Pernah suatu hari di bulan syawal, air mata ayah
bercucuran kala bacaannya sampai pada Ash-shalaatu was-salaamu ‘alaayk (Shalawat
dan salam semoga tercurahkan padamu) Yaa
Man asraa bikal muhayminu laylan nilta maa nilta wal-anaamu niyaamu ( Wahai
Yang Memperjalankanmu
di malam hari, Dialah
Yang Maha Melindungi Engkau memperoleh apa yang kau peroleh
sementara semua manusia tidur) Wa
taqaddamta lish-shalaati fashallaa kulu man fis-samaai wa antal imaamu (Semua
penghuni langit melakukan shalat di belakangmu dan engkau menjadi imam) Wa
ilal muntahaa rufi’ta kariiman wa sami’tan
nidaa ‘alaykas salaam (Engkau diberangkatkan ke Sitratul Muntaha
karena kemulianmu dan engkau mendengar suara ucapan salam atasmu) Yaa kariimal akhlaaq yaa Rasuulallaah (Duhai
yang paling mulia akhlaknya,
ya Rasulullah) Shallallaahu ‘alayka wa ‘alaa aalika
wa ashhaabika ajma’iin (Semoga
shalawat selalu tercurahkan padamu, pada keluargamu dan sahabatmu).
Langit pagi seakan bergemuruh menyebut asma Allah, dan bershalawat
kepada baginda Nabi Muhammad. Semua jamaah
tak kuasa menitikkan air mata. Subuh itu terasa begitu khidmat. Dan tak
kusangka subuh itu menjadi subuh terakhir ayah bersama kami.
Dipagi itu juga, ayah tertelan oleh suara gemuruh badai
yang tiba-tiba datang menerjang kampung Senangi. Ratusan orang yang dirasuki
vampire hutan mencabik-cabik para jamaah ayah. Tubuh kurus ayah yang menghadang
di halaman masjid, roboh oleh ayunan pedang dan golok. Suara takbir ayah
tersapu senapan lantak dan tajamnya pedang yang menghujam ke tubuhnya. Aku dan
anak-anak santri ayah hanya menjerit ketakutan.

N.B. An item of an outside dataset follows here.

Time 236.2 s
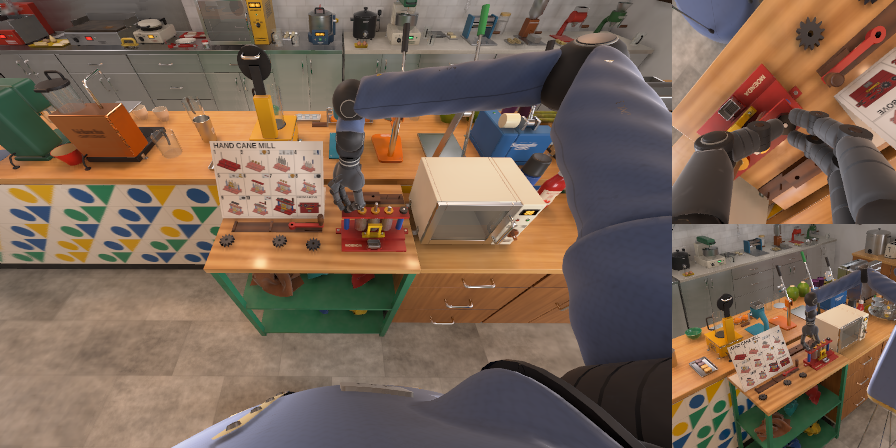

Pagi ini, setelah sepuluh tahun lebih ayah meninggalkan
kami, kampung baru kami Madani selalu berkumandang shalawat tarhim sebelum
adzan subuh. Anak-anak santri yang dulu ayah didik di mushola itu sudah pandai
mengaji dan bisa menjadi imam tarawih dan shalat fardu. Engkau pasti bahagia
dan tersenyum melihat kafilah-kafilahmu kini menjadi penyangga tiang agama di
kampung baru kami.
Ayah, sungguh tak pernah sia-sia apa yang telah ayah perbuat
dulu. Pukulan rotan yang ayah cambukkan kebadanku dulu, kini membuatku terjaga
dari tidur ku. Semoga engkau menjadi makmum dari Imam yang selalu engkau sebut
dalam shalawat tarhimmu. Pintaku dalam doa sebelum sholat subuh ini.